Ídolos também morrem


A primeira vez que vi Marinho Chagas foi no estádio do Botafogo, na rua General Severiano, que podia ser definido como uma miniatura e deu lugar a um shopping center. O ano era 1974 e o jogo era entre Botafogo e Campo Grande. Marinho não jogou, estava na arquibancada, à vontade no meio da torcida, e por isso eu, com o olhar fascinado de um garoto de 10 anos, pude vê-lo de perto. Era um jovem atlético, com os cabelos escandalosamente pintados de louro, tinha um sorriso de criança. O rosto e a roupa não negavam: era um nordestino recém-chegado ao Rio.

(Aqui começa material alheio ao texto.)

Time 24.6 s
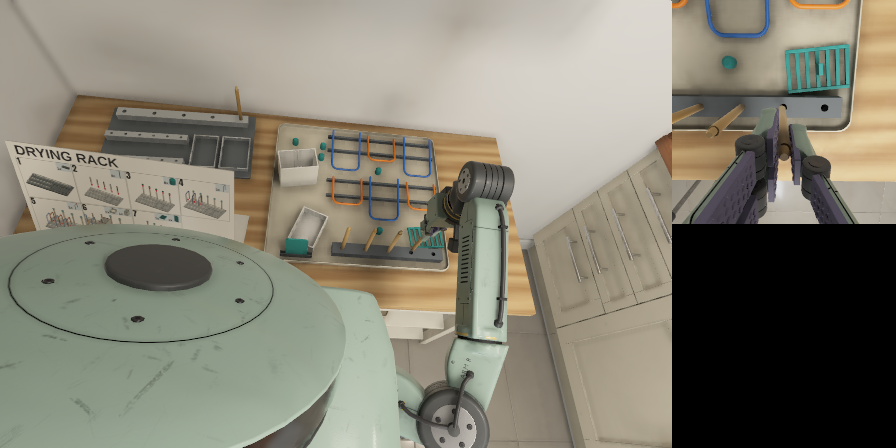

Ainda naquele ano, Marinho comeu a bola na Copa do Mundo da Alemanha. Chutava bem com as duas pernas, era um craque. Na volta, foi cobiçado pelo rico clube alemão Shalke 04, que ofereceu-lhe uma fortuna. Mas Marinho disse que torcia pelo Botafogo e lá queria continuar. Marinho era uma criança.

Criança levada e genial que, em sua estréia pelo Botafogo, ousou passar a bola entre as pernas de ninguém menos que Pelé. "Você é abusado", reclamou o Rei do futebol ao final da partida, ao que Marinho, humilde, respondeu com um pedido de desculpas.

E nunca me esqueço das noites em que ouvia no rádio as transmissões de jogos do Botafogo e o locutor Antônio Porto descrevia:

_ Lá vai Marinho, cabeleira esvoaçante..

Marinho viveu o sonho do futebol. Teve carrões, mulheres, jogou no Fluminense, no São Paulo e até no Cosmos de Nova York. Da sua passagem pelo meu Fluminense, lembro que causou muito ciúme nos companheiros e que já não tinha o mesmo vigor. Certo dia, o treino começou atrasado porque Marinho fazia uma incursão cinematográfica, estrelando a obscura produção O Homem de 6 Milhões de Panteras. Também gravou um disco, o que provocou uma música crítica e revoltada de Benito de Paula, dizendo que seria legal se um cantor pudesse ser também jogador de futebol, mas que era impossível "um cara sentar numa praça, assobiar e chupar cana".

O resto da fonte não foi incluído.